About Two-Factor Authentication
In addition to the regular authentication with username and password, Managed Backup offers two-factor authentication (2FA) in order to strengthen provider and administrator account security along with a majority of the administrative actions in the Management Console.
As of version 6.4 of Management Console, you can download and use the MSP360 application as the 2FA gateway between the provider (or sub-administrators) and MSP360 Managed Backup.
The MSP360 application is available for the following platforms:
Previous 2FA solution with Google or Microsoft Authenticator is available as well but has less supported features
Two-Factor Authentication (2FA) adds a second layer of login security for the main administrator and sub-admin accounts.
The enhanced concept of 2FA with the MSP Control application is based on the following principles:
- For one account (provider or sub-administrator), only one device with the application installed can be used as 2FA
- Users can change the 2FA device only via the Management Console interface
- Notifications on system events and actions that require 2FA are sent to the device with the application installed
- Confirmation of 2FA actions is only possible on an unlocked device despite push notifications can be visible on the locked screen
The MSP360 2FA application always displays the following artifacts in confirmation requests/notifications:
- Action (authentication/management)
- Username
- Device name
- Browser type or application name
- IP address
All 2FA events (confirmations, rejections, or authentication expiry) are logged in the Audit log containing all event parameters. Device registration is executed via a temporary one-time QR code. This code can never be used again.
The exchange of tokens is protected by AES-256 asymmetric encryption.

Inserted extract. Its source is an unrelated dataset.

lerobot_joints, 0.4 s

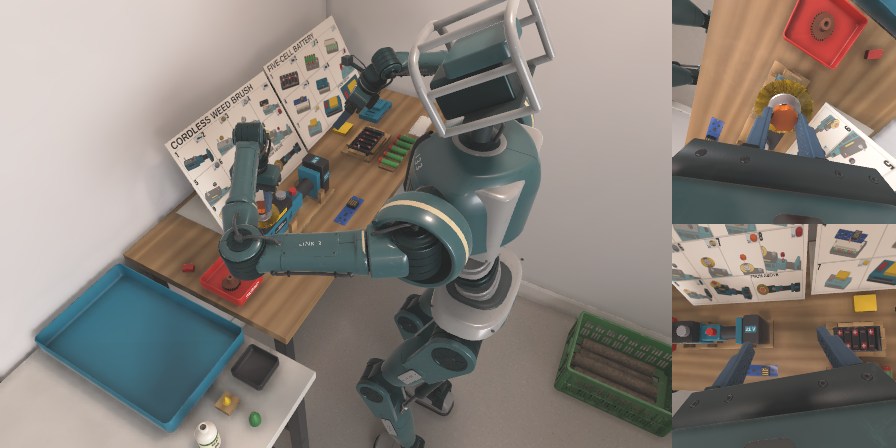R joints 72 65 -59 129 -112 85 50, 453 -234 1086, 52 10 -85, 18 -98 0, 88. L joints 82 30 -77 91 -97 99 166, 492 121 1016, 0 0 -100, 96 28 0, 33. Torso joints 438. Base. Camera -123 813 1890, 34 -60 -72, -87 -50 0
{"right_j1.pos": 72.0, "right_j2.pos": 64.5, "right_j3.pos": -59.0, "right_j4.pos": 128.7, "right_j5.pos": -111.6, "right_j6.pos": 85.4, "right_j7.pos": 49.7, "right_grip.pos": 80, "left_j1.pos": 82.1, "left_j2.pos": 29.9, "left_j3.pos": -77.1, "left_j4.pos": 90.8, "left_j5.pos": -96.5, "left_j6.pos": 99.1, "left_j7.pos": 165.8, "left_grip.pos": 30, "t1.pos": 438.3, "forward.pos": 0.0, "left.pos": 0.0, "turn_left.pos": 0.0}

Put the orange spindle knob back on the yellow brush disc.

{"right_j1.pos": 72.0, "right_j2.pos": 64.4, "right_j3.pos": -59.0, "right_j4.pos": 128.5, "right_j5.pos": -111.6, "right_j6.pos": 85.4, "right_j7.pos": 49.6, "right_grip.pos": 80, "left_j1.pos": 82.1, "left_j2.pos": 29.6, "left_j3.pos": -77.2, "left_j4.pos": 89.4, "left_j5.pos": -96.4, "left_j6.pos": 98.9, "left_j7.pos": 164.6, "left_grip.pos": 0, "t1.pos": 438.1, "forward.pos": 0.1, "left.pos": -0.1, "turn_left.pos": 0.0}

List of Actions Covered with 2FA Protection
Currently, the following actions in MSP360 Managed Backup are covered with 2FA protection:
- Logging into Management Console
- Changing password
- Enabling Two-Factor authentication
- Disabling Two-Factor authentication
- Reset 2FA recovery codes
- Deleting user
- Deleting a storage account
- RMM action
- RMM group action
How Enhanced Concept of MSP360 Applications Works
To enable 2FA using MSP360 applications, install the MSP Control mobile application for Android or MSP Admin (MSP Control) for iOS. MSP Admin requires iOS 15.7.1 or higher to support 2FA. If you already have a MSP360 application installed, it is recommended to remove it and install anew. As the application is installed or updated, go to Settings > General and select Enable Two-Factor Authentication check box. A temporary one-time QR code is generated and contains encrypted user account data and a token for 2FA registration. Open the application on your mobile phone and enter your Managed Backup account credentials to complete registration. Also you can use the provided QR code for identification purposes. The mobile application uses the device camera to read and decrypt the QR code. These data along with tokens are used to authorize the application and to register the device in Management Console. Then open the application settings. You will be prompted to enable push notifications. Click OK, then allow the app to send you notifications. Also allow the app using a camera to scan QR codes, for the case this is not already done. You will receive a push notification to confirm enabling 2FA. After you confirmed enabling 2FA, you might need to refresh the Management Console page to see the changes.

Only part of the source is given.